This year VIS hosted a day-long VisInPractice event which included many invited talks presented by visualization practitioners. I only was able to see about half the talks and they were terrific. In one, Shan He of Uber presented the company’s Kepler geovisualization toolkit and system. It looked simply fantastic and left me eager for the opportunity to try it out. In another presentation, Lisa Charlotte Rost described her former and newly updated blog review of visualization authoring tools. She analyzed the growing space of tools and highlighted the rise of “data drawing apps” such as Lyra, Data Illustrator, and Charticulator. She did conclude with some thoughts about what all visualization author tools must improve at: better user interfaces, make it easier to build artsy, responsive charts, and make the software act more as a teacher, helping the user to learn the paradigm and tool as one uses it.

I greatly enjoyed the practitioner symposium and lamented the talks during it that I was unable to see. As visualization research becomes more and more focused and narrower in scope, I tend to miss the more design-focused work developing interesting and creative visualizations that we used to see at VIS. New workshops and symposia have sprung up to fill that void, such as OpenVis, Tapestry, Information+, and eyeo. (I’m looking forward to attending Tapestry for the first time next week.)

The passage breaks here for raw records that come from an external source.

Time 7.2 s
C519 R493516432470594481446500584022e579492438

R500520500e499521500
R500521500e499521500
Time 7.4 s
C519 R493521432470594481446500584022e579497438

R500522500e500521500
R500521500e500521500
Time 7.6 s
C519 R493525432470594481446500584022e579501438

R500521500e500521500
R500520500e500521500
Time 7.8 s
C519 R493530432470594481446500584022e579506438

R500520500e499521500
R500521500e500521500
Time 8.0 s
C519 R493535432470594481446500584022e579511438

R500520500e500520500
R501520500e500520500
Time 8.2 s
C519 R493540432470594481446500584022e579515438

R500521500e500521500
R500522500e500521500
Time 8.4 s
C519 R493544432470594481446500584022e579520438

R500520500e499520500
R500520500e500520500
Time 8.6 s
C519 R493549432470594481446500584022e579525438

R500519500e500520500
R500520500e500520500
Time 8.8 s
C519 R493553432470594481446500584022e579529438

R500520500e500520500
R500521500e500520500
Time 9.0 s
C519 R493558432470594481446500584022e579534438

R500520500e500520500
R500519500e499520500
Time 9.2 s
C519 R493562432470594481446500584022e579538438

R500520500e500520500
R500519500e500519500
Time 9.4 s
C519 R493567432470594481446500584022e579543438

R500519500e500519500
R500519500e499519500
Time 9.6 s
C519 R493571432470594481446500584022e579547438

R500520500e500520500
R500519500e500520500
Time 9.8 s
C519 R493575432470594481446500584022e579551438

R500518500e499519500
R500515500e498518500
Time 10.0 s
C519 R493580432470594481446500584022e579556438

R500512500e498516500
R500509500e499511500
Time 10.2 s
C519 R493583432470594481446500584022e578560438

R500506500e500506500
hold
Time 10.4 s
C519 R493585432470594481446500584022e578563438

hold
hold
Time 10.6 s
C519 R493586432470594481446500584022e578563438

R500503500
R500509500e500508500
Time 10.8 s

Beyond these symposia, recently I’ve also enjoyed following on Twitter and through their blogs a number of the stars of the visualization practitioner community, people such as Lynn Cherny, Andy Kirk, Neil Richards, Cole Knaflic, Scott Murray, and John Schwabish. Heck, even though he’s a professor, I’ll lump Alberto Cairo in there too. All these people consistently develop and identify interesting, thought-provoking visualizations, usually grounded in some domain and data set. I’ve found many of the visualizations in their posts to be inspirational in my own work and I also use many of them as examples to show in my visualization classes. I’d really welcome more involvement by these folks at VIS in the future.

vis18

One small thread of an idea in visualization design that I noticed throughout the conference was the use of motion and animation. The NY Times’ March ’18 story about effects of racism was described to use the “wandering dots” technique, the Times’ former work on helping to illustrate uncertainty in elections by using a spinning roulette wheel metaphor, and HOPs (hypothetical outcome plots) that illustrate uncertainty by making random draws from a distribution and animating through the resulting different visualizations, all were examples of this idea. While some of these visualizations are now a few years old, it was interesting to me how this idea popped up in different talks throughout the conference.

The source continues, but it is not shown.